It should be noted that the number of memory arrays in the drawings is exemplary and is not limited by the embodiments of the present disclosure. For example, in some examples, the memory 10 may include m×n memory arrays 105, where m represents the number of memory arrays 105 in a row direction (e.g., a second direction X mentioned below), and n represents the number of memory arrays 105 in a column direction (e.g., a third direction Y mentioned below). For example, both m and n are positive integers greater than or equal to 2. FIG. 2 illustrates a case where both m and n are 2.

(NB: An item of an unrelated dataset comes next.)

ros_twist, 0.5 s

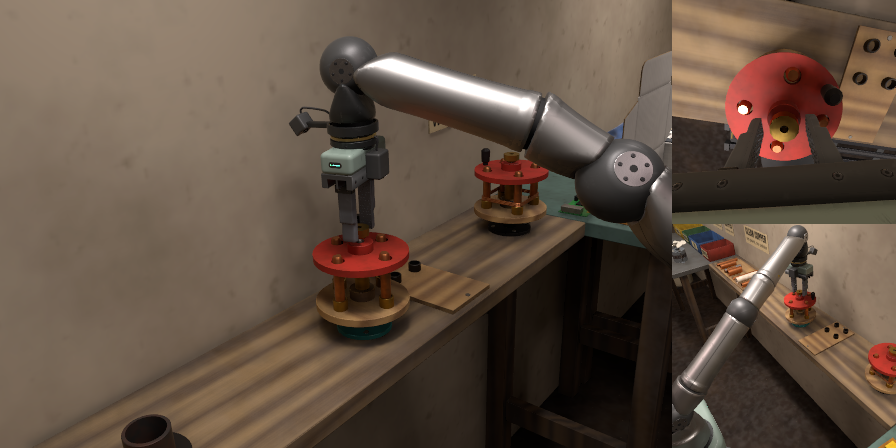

For example, in some examples, as shown in FIGS. 2, 3a, and 3b, the vertical transistor 110 includes an active pillar 111 extending in the first direction Z, a gate 112 covering sidewalls of the active pillar 111, and a gate dielectric layer 113 between the active pillar 111 and the gate 112. For example, a material of the active pillar 111 may include any suitable semiconductor material, such as silicon, germanium, gallium arsenide, and oxide semiconductor materials. For example, the oxide semiconductor material may include, but is not limited to, indium gallium zinc oxide (IGZO), indium gallium oxide (IGO), indium zinc oxide (IZO), and the like. For example, a material of the gate 112 may include any suitable conductive material, such as titanium nitride (TiN), tantalum nitride (TaN), tungsten, metal silicide, doped polysilicon, or any combination thereof. For example, a material of the gate dielectric layer 113 may include any suitable dielectric material, such as silicon oxide, silicon nitride, a high-K dielectric material, or any combination thereof. For example, the high-K dielectric material may include, but is not limited to, hafnium oxide (HfO₂), zirconium oxide (ZrO₂), and the like. It should be noted that the vertical transistor 110 in the drawings is exemplary, and the structure of the vertical transistor 110 is not limited by the embodiments of the present disclosure. For example, the vertical transistor 110 may be a gate-all-around (GAA) transistor (as shown in the drawings), or may be a single-side gate transistor, a double-side (e.g., opposite-side) gate transistor, a triple-side gate transistor, or the like.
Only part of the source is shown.